The allocation of InnoDB compressed pages is based on a binary buddy system, impelemented in buf0buddy.c. When the first 4k compressed page is allocated, buf0buddy.c will request a 16k page frame from the main buffer pool. This will then be split to 8k pages and further to 4k pages, to fulfill the request.

When a page is freed, the buddy system can try to relocate blocks in order to create bigger free blocks. If you are only using 4k compressed pages, it probably does not seem to make that much sense to try to relocate blocks in order to get a free 8k block when releasing a 4k block.

However, this relocation could still make some sense. If you release 4*n*4k blocks, the current system could release a full n*16k pages to the buffer pool. With the relocation disabled, in the worst case you would have one 4k block allocated in each 16k block, and the buffer pool would be underutilized. It is somewhat tricky to test and tweak this, because pages are not freed directly, but through the buffer pool LRU and unzip_LRU mechanism.

Thank you for the great bug report, Yoshinori! 

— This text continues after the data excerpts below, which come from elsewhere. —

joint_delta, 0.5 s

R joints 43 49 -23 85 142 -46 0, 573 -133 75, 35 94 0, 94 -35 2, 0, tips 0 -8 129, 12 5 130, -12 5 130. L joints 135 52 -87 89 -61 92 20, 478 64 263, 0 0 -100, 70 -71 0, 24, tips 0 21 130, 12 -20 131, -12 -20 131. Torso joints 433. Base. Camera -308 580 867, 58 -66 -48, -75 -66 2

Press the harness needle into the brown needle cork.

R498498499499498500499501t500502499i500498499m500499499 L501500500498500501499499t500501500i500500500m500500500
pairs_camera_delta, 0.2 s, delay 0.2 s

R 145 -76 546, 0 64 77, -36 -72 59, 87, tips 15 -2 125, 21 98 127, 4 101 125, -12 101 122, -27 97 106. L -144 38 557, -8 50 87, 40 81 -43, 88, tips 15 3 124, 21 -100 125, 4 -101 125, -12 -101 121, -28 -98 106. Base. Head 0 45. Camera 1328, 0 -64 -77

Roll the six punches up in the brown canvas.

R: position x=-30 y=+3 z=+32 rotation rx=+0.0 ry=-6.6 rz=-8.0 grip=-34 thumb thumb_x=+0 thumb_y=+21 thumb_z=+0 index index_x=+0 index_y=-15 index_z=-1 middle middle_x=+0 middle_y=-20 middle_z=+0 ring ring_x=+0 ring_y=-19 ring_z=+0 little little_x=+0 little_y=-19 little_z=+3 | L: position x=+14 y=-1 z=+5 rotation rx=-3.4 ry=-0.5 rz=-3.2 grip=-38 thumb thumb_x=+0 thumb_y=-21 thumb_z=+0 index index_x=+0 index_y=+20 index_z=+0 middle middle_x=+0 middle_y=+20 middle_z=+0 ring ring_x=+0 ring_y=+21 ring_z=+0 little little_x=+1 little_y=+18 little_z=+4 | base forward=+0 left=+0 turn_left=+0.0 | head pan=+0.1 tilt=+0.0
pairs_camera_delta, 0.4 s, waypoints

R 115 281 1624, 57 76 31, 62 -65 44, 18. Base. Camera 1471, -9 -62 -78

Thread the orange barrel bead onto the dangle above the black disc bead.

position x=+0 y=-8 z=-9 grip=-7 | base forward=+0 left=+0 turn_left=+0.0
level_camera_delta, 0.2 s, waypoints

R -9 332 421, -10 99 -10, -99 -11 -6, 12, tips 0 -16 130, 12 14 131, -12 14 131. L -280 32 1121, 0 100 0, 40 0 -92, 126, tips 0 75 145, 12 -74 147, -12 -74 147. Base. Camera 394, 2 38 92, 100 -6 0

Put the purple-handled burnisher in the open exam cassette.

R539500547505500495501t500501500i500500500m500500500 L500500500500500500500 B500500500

I have marked this as verified and moved it into the internal bugs DB for the InnoDB team to examine further.

Note: I have fixed this issue in our branch by changing zip_free from a list to a rb tree.

Added changelog entry to 5.6.11, 5.7.1:

"When the InnoDB buffer pool is almost filled with 4KB compressed pages, inserting into 16KB compact tables would cause 8KB >pages_free to increase, which could potentially slow or stall inserts."